Sentía un nudo en la garganta. Aquello no era solo una confirmación: era una sentencia. Porque si hacía algo con esa información, los únicos que pagarían serían los de siempre. Gente como él.
El CEO tenía poder. Kike tenía contactos en la FIP. Alexander era intocable. ¿Qué podía hacer él contra esa maquinaria?
Y lo peor: Alison quedaba expuesta. Bastaba con revisar las cámaras para descubrir que había entrado en esa oficina esa misma mañana. Si alguien rastreaba el origen de la filtración, ella sería la primera en caer. Y todo por haber confiado en él.
La rabia lo devoraba, pero se sentía atado de pies y manos. Denunciar significaba condenarse. Significaba condenarla.
Apoyó el celular sobre la mesa y se tapó la cara con ambas manos. Respiró hondo, como quien intenta ahogar un grito. Se levantó y se acercó a la ventana. Afuera, el mundo seguía su curso, indiferente.

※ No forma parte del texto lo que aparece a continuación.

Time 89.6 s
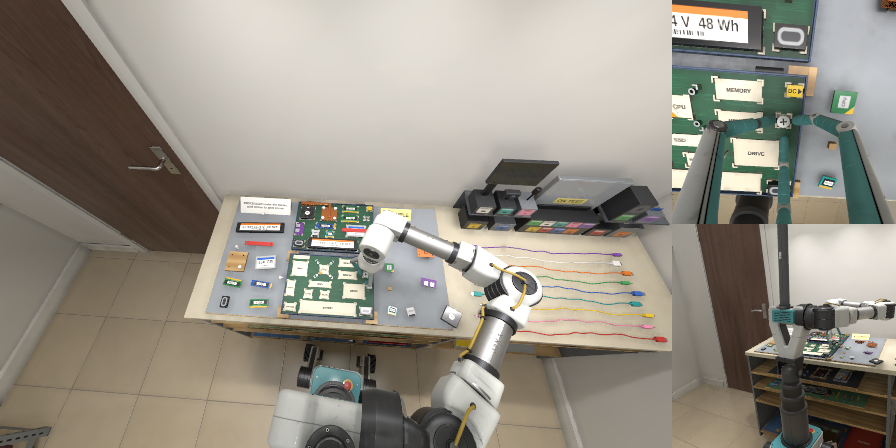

Pero dentro de él, algo se había quebrado.
Ya no era solo un hombre despedido, estafado. Ahora cargaba con una verdad peligrosa, demasiado grande para sostenerla, demasiado oscura para ignorarla.
Y en ese instante, comprendió que no existía salida limpia. Solo opciones sucias.
El mundo seguía girando. Pero el suyo había dejado de ser el mismo.